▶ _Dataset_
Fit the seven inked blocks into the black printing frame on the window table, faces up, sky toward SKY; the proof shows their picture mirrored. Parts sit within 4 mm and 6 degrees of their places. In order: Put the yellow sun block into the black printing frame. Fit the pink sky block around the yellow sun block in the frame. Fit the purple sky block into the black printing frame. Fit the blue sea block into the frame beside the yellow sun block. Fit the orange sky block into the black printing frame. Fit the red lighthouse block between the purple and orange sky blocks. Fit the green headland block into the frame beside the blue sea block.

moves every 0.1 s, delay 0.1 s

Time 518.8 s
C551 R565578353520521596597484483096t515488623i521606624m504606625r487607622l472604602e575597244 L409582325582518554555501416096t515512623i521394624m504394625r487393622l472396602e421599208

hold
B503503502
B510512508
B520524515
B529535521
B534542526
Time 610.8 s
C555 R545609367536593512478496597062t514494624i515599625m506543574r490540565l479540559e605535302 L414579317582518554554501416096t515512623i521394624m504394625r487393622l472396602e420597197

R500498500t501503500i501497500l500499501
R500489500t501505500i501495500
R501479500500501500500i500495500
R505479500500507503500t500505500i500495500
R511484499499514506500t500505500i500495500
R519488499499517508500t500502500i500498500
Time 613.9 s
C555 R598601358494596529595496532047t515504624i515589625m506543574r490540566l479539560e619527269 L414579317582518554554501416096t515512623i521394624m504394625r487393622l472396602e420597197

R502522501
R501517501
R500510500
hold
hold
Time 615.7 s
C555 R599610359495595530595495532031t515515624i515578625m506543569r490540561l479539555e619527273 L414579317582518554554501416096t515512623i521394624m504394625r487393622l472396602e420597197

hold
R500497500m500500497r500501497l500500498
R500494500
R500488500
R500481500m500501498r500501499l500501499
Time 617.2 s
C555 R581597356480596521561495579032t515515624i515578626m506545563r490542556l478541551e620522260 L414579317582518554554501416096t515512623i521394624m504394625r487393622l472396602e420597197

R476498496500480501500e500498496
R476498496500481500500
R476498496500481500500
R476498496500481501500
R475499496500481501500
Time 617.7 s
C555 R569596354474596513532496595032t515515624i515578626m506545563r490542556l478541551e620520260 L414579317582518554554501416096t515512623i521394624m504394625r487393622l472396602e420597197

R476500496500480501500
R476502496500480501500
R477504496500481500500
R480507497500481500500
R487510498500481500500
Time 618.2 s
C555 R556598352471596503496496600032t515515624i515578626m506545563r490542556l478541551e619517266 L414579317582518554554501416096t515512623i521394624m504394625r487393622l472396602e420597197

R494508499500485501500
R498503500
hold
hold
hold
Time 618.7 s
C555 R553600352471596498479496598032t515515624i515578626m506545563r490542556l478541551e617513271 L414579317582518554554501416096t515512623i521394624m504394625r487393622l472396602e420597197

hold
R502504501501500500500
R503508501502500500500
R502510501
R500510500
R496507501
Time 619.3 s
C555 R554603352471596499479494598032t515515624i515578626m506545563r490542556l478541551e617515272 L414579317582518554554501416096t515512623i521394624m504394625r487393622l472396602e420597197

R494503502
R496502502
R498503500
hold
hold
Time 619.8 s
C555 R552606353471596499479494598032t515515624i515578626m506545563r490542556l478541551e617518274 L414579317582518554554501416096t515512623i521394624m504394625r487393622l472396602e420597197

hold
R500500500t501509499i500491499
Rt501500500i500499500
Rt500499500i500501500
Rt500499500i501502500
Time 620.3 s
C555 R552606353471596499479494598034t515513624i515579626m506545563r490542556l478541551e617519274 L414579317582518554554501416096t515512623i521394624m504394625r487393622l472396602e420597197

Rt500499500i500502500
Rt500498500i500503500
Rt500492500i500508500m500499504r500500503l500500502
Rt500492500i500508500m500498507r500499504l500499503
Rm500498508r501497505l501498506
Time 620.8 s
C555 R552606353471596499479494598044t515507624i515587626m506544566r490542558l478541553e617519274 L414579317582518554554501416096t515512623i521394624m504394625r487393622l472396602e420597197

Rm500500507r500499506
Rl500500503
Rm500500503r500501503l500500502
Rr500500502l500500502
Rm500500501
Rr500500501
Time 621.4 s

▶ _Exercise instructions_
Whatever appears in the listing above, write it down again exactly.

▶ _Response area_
Fit the seven inked blocks into the black printing frame on the window table, faces up, sky toward SKY; the proof shows their picture mirrored. Parts sit within 4 mm and 6 degrees of their places. In order: Put the yellow sun block into the black printing frame. Fit the pink sky block around the yellow sun block in the frame. Fit the purple sky block into the black printing frame. Fit the blue sea block into the frame beside the yellow sun block. Fit the orange sky block into the black printing frame. Fit the red lighthouse block between the purple and orange sky blocks. Fit the green headland block into the frame beside the blue sea block.

moves every 0.1 s, delay 0.1 s

Time 518.8 s
C551 R565578353520521596597484483096t515488623i521606624m504606625r487607622l472604602e575597244 L409582325582518554555501416096t515512623i521394624m504394625r487393622l472396602e421599208

hold
B503503502
B510512508
B520524515
B529535521
B534542526
Time 610.8 s
C555 R545609367536593512478496597062t514494624i515599625m506543574r490540565l479540559e605535302 L414579317582518554554501416096t515512623i521394624m504394625r487393622l472396602e420597197

R500498500t501503500i501497500l500499501
R500489500t501505500i501495500
R501479500500501500500i500495500
R505479500500507503500t500505500i500495500
R511484499499514506500t500505500i500495500
R519488499499517508500t500502500i500498500
Time 613.9 s
C555 R598601358494596529595496532047t515504624i515589625m506543574r490540566l479539560e619527269 L414579317582518554554501416096t515512623i521394624m504394625r487393622l472396602e420597197

R502522501
R501517501
R500510500
hold
hold
Time 615.7 s
C555 R599610359495595530595495532031t515515624i515578625m506543569r490540561l479539555e619527273 L414579317582518554554501416096t515512623i521394624m504394625r487393622l472396602e420597197

hold
R500497500m500500497r500501497l500500498
R500494500
R500488500
R500481500m500501498r500501499l500501499
Time 617.2 s
C555 R581597356480596521561495579032t515515624i515578626m506545563r490542556l478541551e620522260 L414579317582518554554501416096t515512623i521394624m504394625r487393622l472396602e420597197

R476498496500480501500e500498496
R476498496500481500500
R476498496500481500500
R476498496500481501500
R475499496500481501500
Time 617.7 s
C555 R569596354474596513532496595032t515515624i515578626m506545563r490542556l478541551e620520260 L414579317582518554554501416096t515512623i521394624m504394625r487393622l472396602e420597197

R476500496500480501500
R476502496500480501500
R477504496500481500500
R480507497500481500500
R487510498500481500500
Time 618.2 s
C555 R556598352471596503496496600032t515515624i515578626m506545563r490542556l478541551e619517266 L414579317582518554554501416096t515512623i521394624m504394625r487393622l472396602e420597197

R494508499500485501500
R498503500
hold
hold
hold
Time 618.7 s
C555 R553600352471596498479496598032t515515624i515578626m506545563r490542556l478541551e617513271 L414579317582518554554501416096t515512623i521394624m504394625r487393622l472396602e420597197

hold
R502504501501500500500
R503508501502500500500
R502510501
R500510500
R496507501
Time 619.3 s
C555 R554603352471596499479494598032t515515624i515578626m506545563r490542556l478541551e617515272 L414579317582518554554501416096t515512623i521394624m504394625r487393622l472396602e420597197

R494503502
R496502502
R498503500
hold
hold
Time 619.8 s
C555 R552606353471596499479494598032t515515624i515578626m506545563r490542556l478541551e617518274 L414579317582518554554501416096t515512623i521394624m504394625r487393622l472396602e420597197

hold
R500500500t501509499i500491499
Rt501500500i500499500
Rt500499500i500501500
Rt500499500i501502500
Time 620.3 s
C555 R552606353471596499479494598034t515513624i515579626m506545563r490542556l478541551e617519274 L414579317582518554554501416096t515512623i521394624m504394625r487393622l472396602e420597197

Rt500499500i500502500
Rt500498500i500503500
Rt500492500i500508500m500499504r500500503l500500502
Rt500492500i500508500m500498507r500499504l500499503
Rm500498508r501497505l501498506
Time 620.8 s
C555 R552606353471596499479494598044t515507624i515587626m506544566r490542558l478541553e617519274 L414579317582518554554501416096t515512623i521394624m504394625r487393622l472396602e420597197

Rm500500507r500499506
Rl500500503
Rm500500503r500501503l500500502
Rr500500502l500500502
Rm500500501
Rr500500501
Time 621.4 s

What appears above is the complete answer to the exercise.